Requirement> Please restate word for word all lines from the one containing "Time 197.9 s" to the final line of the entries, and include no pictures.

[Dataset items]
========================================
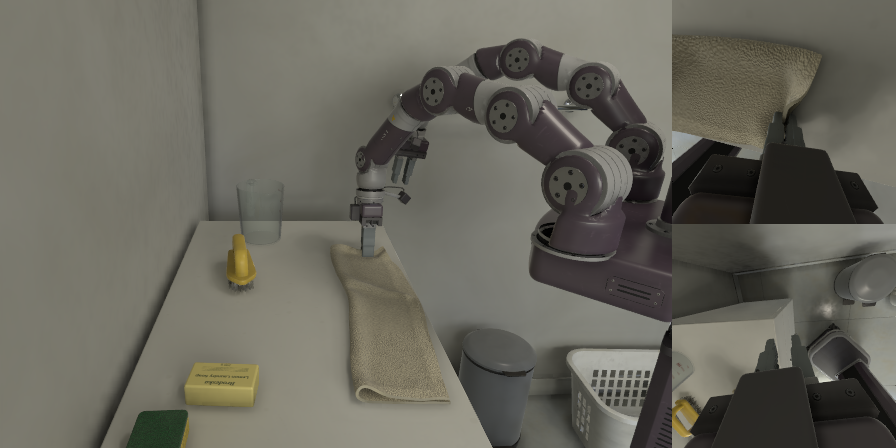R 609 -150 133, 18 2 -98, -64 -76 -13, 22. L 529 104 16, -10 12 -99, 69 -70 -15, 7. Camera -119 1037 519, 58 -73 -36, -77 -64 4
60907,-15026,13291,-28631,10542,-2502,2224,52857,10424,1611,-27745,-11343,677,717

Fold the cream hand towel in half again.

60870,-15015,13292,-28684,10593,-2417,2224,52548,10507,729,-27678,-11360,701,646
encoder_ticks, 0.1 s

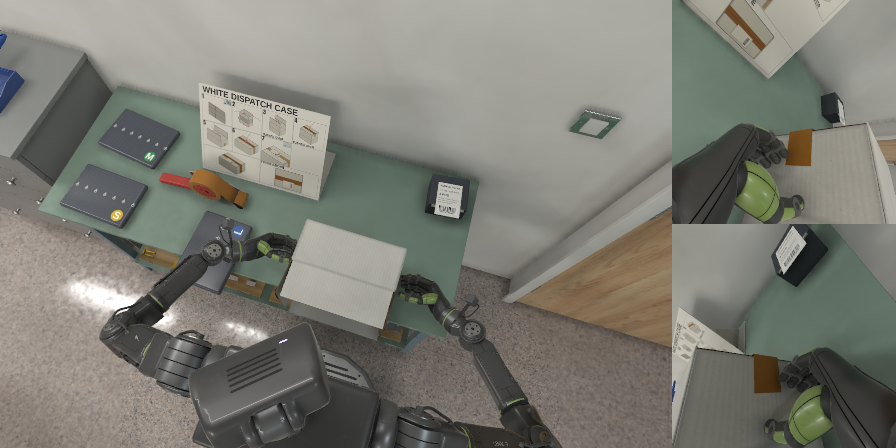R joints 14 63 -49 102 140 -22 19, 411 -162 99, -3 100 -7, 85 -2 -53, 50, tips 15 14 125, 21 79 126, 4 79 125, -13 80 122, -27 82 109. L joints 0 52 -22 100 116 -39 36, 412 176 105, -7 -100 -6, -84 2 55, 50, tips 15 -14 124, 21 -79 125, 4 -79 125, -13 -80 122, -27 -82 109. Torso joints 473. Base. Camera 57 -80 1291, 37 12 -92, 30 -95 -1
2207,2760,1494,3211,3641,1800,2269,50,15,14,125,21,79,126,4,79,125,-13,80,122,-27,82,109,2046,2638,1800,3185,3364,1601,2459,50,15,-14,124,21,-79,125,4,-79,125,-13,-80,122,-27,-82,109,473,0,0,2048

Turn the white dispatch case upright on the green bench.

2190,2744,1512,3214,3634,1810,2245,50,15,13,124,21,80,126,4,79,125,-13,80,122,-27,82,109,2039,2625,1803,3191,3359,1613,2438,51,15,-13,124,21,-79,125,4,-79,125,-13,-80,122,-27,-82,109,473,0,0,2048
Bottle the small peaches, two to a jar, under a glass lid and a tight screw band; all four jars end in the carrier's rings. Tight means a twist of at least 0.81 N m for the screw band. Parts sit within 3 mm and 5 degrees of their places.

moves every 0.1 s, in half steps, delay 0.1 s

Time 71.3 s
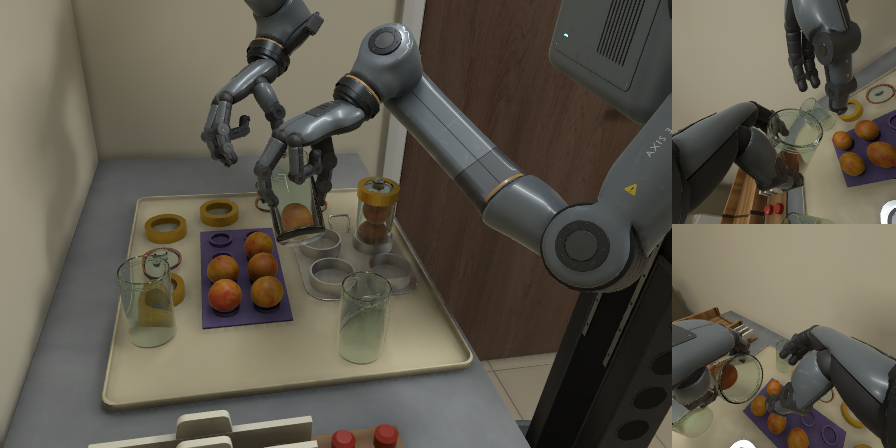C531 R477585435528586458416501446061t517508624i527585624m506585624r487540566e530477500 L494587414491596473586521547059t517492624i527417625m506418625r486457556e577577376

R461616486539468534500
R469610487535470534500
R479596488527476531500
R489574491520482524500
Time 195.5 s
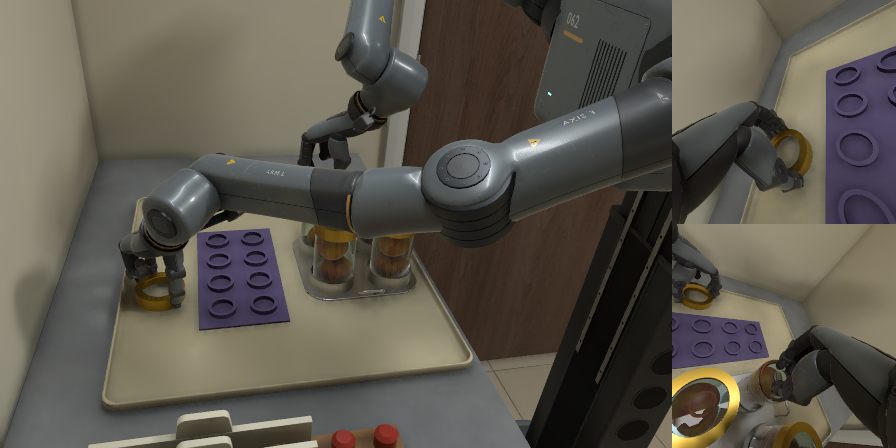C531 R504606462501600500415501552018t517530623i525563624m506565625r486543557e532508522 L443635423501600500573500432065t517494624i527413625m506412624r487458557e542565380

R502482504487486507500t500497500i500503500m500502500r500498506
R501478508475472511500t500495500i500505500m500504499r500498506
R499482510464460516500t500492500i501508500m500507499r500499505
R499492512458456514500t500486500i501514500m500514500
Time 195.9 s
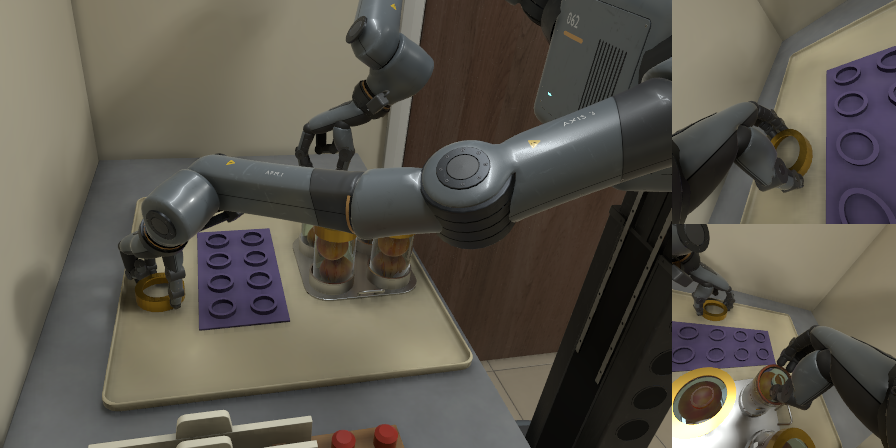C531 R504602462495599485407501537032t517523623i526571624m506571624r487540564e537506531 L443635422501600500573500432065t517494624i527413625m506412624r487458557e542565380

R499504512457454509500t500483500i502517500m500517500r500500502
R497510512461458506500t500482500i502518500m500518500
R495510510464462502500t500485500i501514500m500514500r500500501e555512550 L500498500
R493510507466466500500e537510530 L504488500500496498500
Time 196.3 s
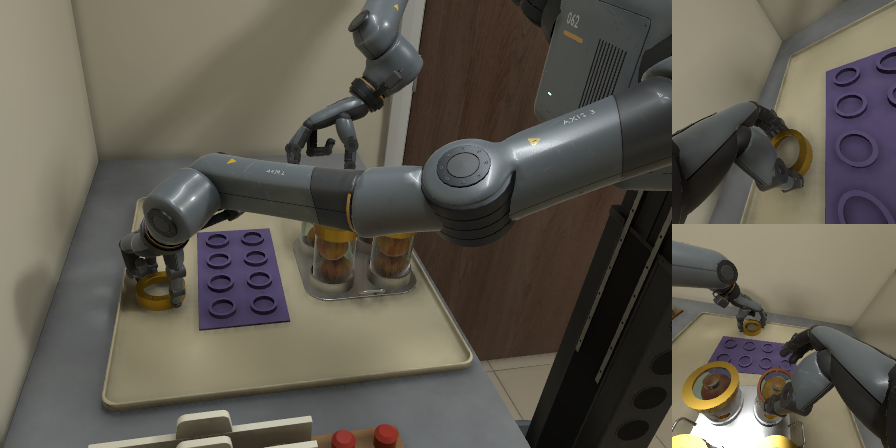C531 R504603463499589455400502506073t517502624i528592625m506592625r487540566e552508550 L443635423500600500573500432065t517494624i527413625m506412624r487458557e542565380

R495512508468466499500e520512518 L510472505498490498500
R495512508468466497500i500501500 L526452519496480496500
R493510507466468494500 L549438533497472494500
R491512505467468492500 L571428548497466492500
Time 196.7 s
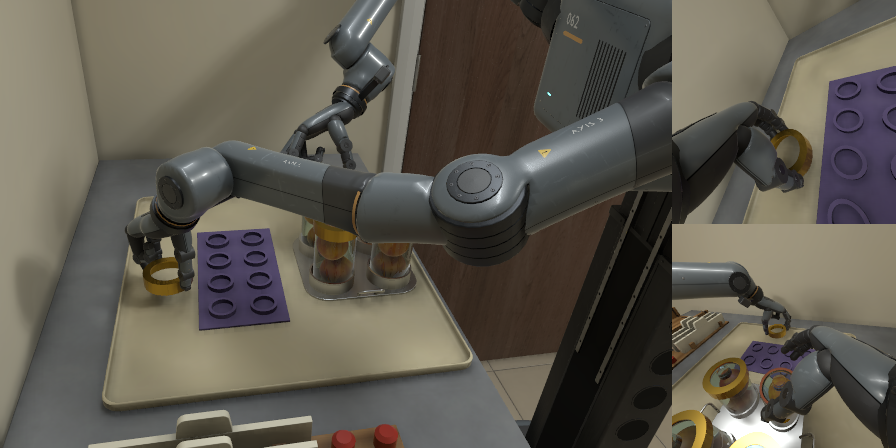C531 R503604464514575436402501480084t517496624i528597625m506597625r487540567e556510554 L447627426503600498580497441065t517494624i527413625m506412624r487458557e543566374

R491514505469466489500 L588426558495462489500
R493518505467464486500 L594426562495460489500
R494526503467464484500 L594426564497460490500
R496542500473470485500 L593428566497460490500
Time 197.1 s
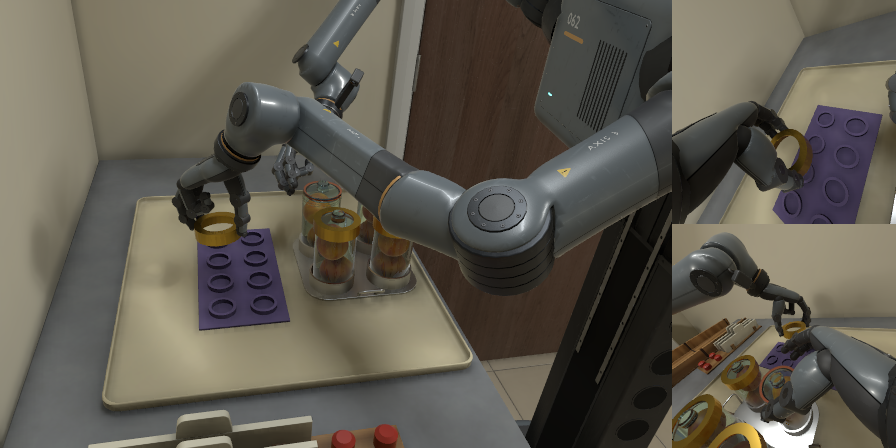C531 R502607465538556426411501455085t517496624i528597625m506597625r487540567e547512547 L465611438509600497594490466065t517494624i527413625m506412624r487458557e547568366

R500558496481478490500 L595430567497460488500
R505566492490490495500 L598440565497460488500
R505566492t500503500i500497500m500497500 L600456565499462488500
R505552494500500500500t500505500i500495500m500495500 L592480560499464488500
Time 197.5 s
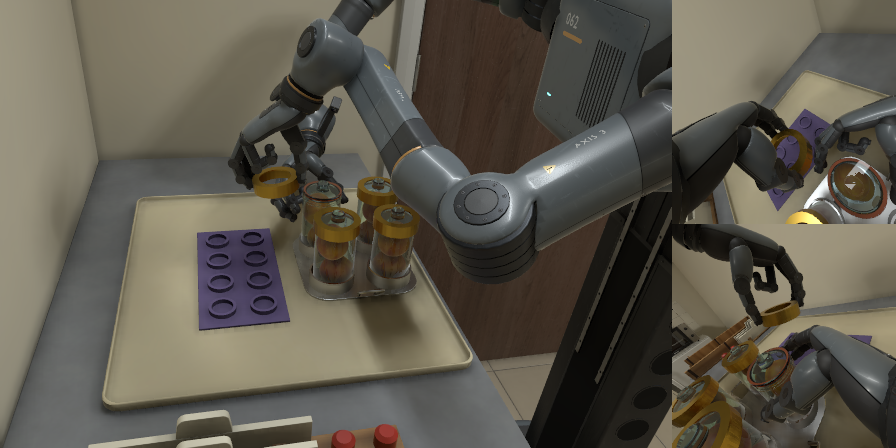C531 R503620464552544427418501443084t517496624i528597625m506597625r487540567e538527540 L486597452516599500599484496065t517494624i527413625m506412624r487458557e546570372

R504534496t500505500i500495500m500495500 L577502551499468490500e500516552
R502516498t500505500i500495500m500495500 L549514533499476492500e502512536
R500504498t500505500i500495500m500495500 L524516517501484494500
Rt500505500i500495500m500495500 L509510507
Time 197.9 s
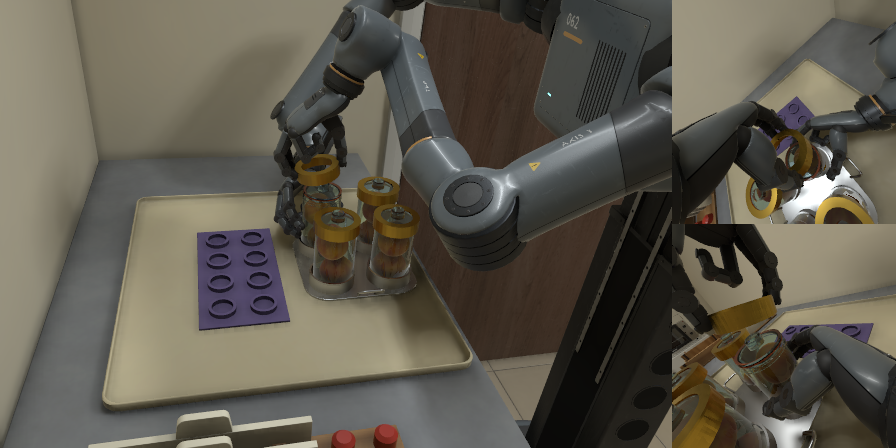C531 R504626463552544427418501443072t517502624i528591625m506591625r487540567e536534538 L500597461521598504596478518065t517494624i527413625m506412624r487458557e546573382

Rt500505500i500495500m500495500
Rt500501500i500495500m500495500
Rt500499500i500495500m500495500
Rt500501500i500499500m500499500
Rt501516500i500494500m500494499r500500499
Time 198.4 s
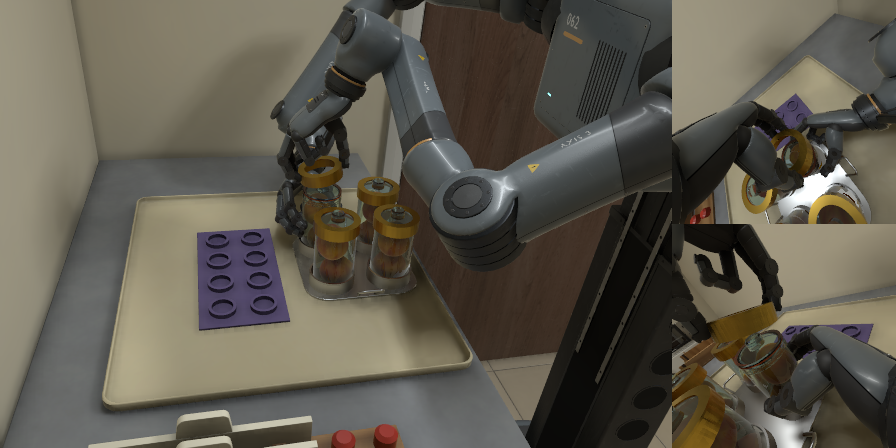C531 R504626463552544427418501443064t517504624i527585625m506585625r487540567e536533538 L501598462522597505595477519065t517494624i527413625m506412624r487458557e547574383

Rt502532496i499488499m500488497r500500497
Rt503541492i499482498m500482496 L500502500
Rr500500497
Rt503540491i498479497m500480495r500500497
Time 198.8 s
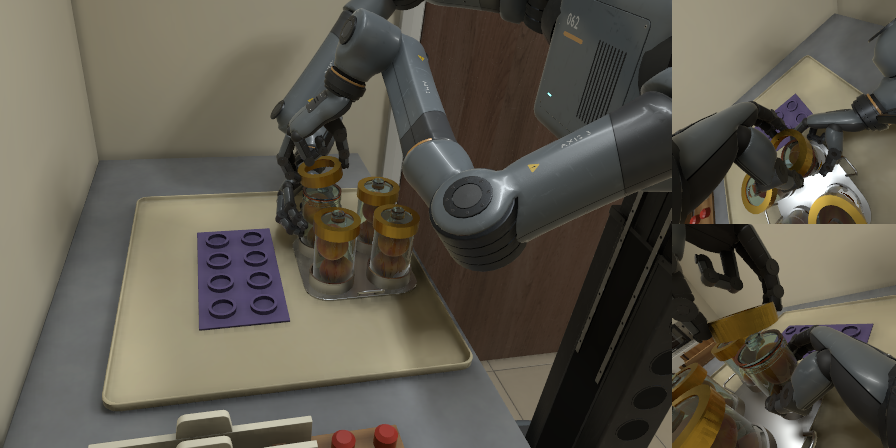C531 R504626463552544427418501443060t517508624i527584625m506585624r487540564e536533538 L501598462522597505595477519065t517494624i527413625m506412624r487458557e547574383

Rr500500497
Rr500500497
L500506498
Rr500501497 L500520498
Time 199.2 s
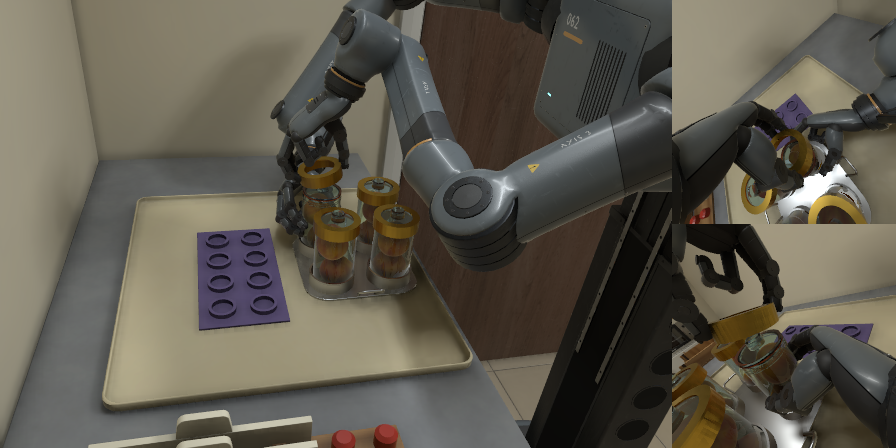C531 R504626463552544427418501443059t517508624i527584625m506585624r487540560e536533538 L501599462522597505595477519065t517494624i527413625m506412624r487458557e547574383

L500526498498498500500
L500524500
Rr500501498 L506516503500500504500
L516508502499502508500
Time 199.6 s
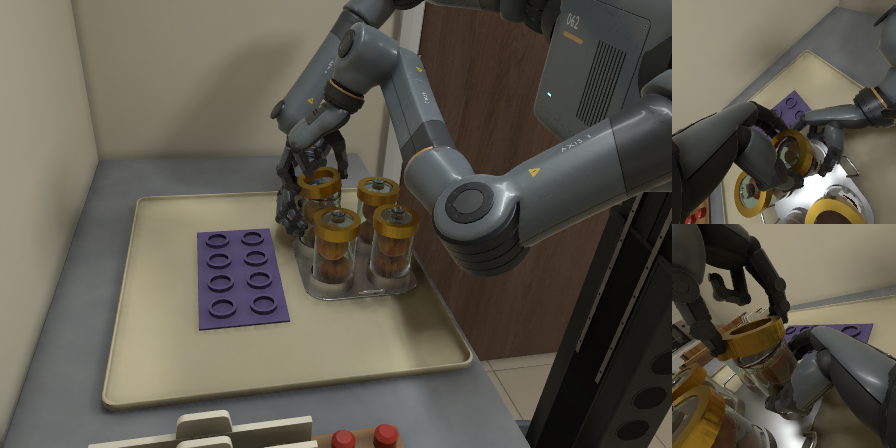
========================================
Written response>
Time 197.9 s
C531 R504626463552544427418501443072t517502624i528591625m506591625r487540567e536534538 L500597461521598504596478518065t517494624i527413625m506412624r487458557e546573382

Rt500505500i500495500m500495500
Rt500501500i500495500m500495500
Rt500499500i500495500m500495500
Rt500501500i500499500m500499500
Rt501516500i500494500m500494499r500500499
Time 198.4 s
C531 R504626463552544427418501443064t517504624i527585625m506585625r487540567e536533538 L501598462522597505595477519065t517494624i527413625m506412624r487458557e547574383

Rt502532496i499488499m500488497r500500497
Rt503541492i499482498m500482496 L500502500
Rr500500497
Rt503540491i498479497m500480495r500500497
Time 198.8 s
C531 R504626463552544427418501443060t517508624i527584625m506585624r487540564e536533538 L501598462522597505595477519065t517494624i527413625m506412624r487458557e547574383

Rr500500497
Rr500500497
L500506498
Rr500501497 L500520498
Time 199.2 s
C531 R504626463552544427418501443059t517508624i527584625m506585624r487540560e536533538 L501599462522597505595477519065t517494624i527413625m506412624r487458557e547574383

L500526498498498500500
L500524500
Rr500501498 L506516503500500504500
L516508502499502508500
Time 199.6 s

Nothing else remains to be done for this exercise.